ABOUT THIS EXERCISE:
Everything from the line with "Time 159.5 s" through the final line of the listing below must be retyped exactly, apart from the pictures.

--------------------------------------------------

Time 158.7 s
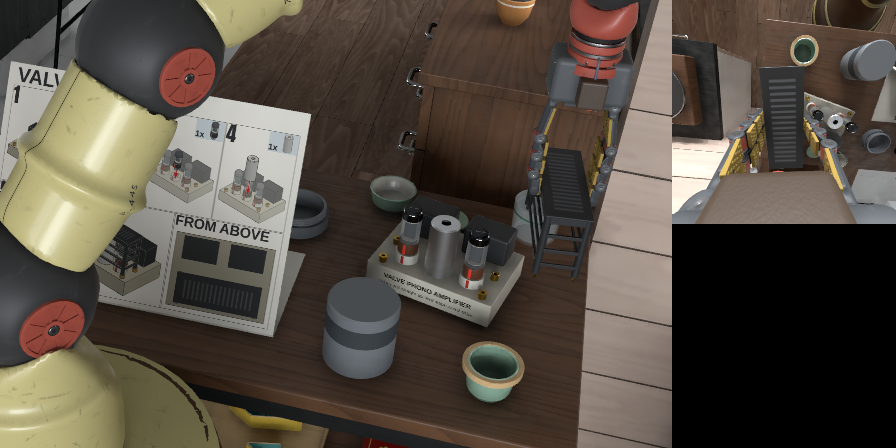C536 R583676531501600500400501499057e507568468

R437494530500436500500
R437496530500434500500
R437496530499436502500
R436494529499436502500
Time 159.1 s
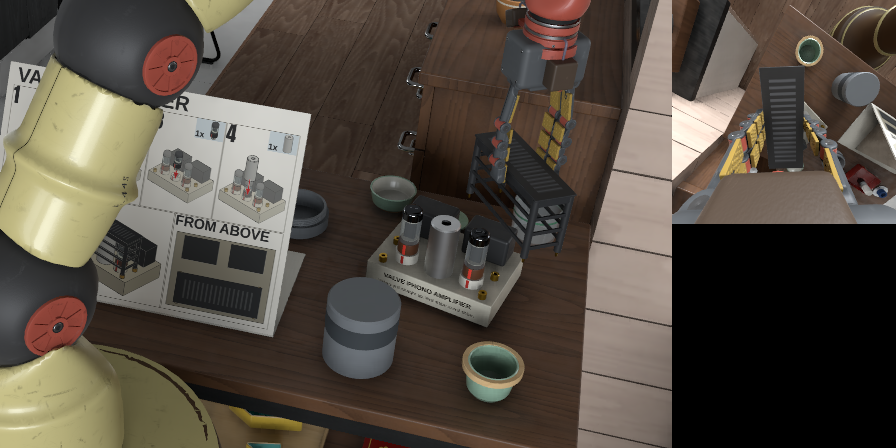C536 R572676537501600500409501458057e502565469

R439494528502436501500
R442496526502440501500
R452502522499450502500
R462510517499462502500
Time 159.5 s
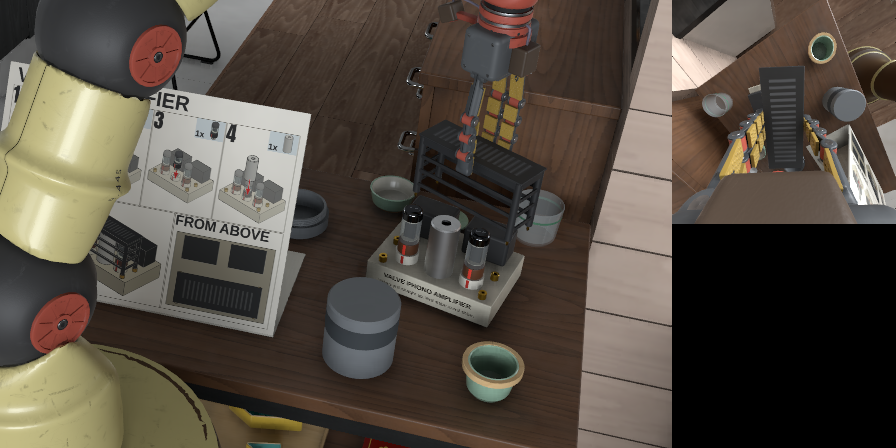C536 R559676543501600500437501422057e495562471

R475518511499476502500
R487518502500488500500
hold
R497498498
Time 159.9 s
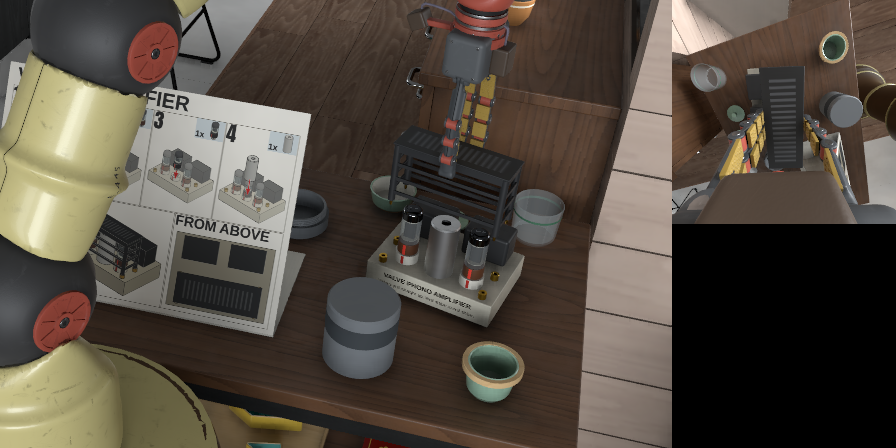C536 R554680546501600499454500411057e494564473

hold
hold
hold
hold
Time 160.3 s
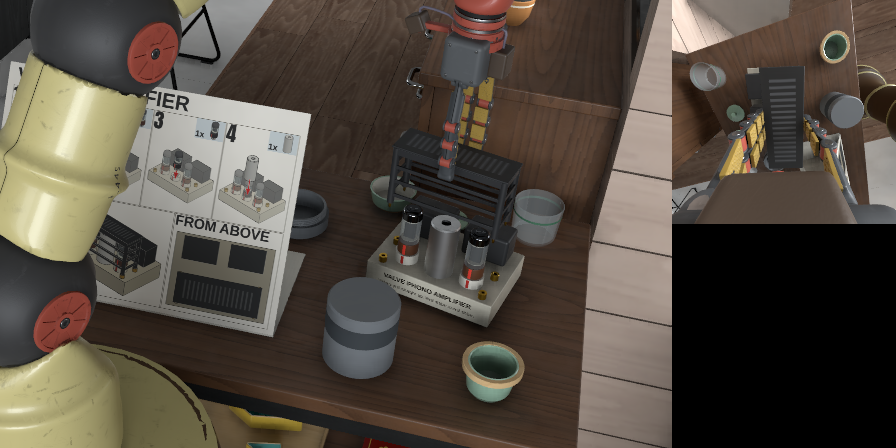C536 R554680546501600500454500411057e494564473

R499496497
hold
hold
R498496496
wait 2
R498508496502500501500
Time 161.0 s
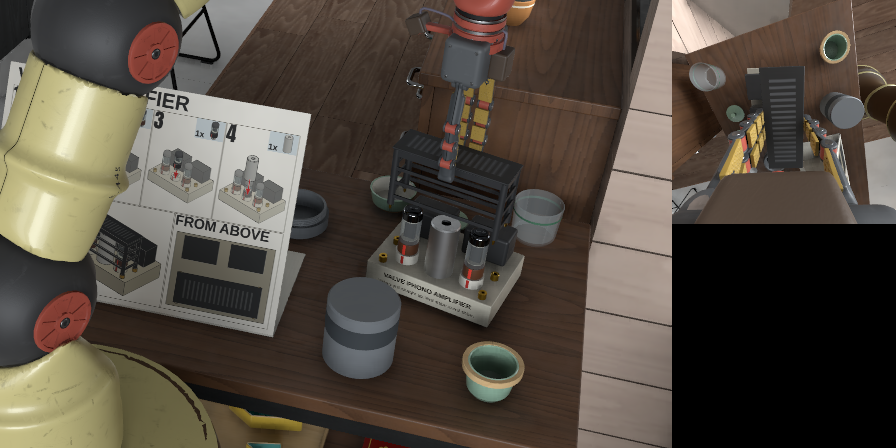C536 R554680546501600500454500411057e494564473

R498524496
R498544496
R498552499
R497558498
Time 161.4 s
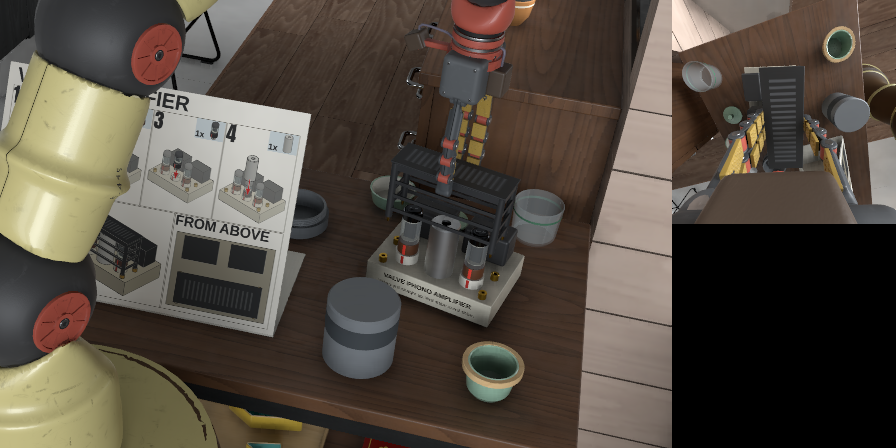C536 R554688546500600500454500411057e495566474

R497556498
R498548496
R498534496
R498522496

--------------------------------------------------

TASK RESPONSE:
Time 159.5 s
C536 R559676543501600500437501422057e495562471

R475518511499476502500
R487518502500488500500
hold
R497498498
Time 159.9 s
C536 R554680546501600499454500411057e494564473

hold
hold
hold
hold
Time 160.3 s
C536 R554680546501600500454500411057e494564473

R499496497
hold
hold
R498496496
wait 2
R498508496502500501500
Time 161.0 s
C536 R554680546501600500454500411057e494564473

R498524496
R498544496
R498552499
R497558498
Time 161.4 s
C536 R554688546500600500454500411057e495566474

R497556498
R498548496
R498534496
R498522496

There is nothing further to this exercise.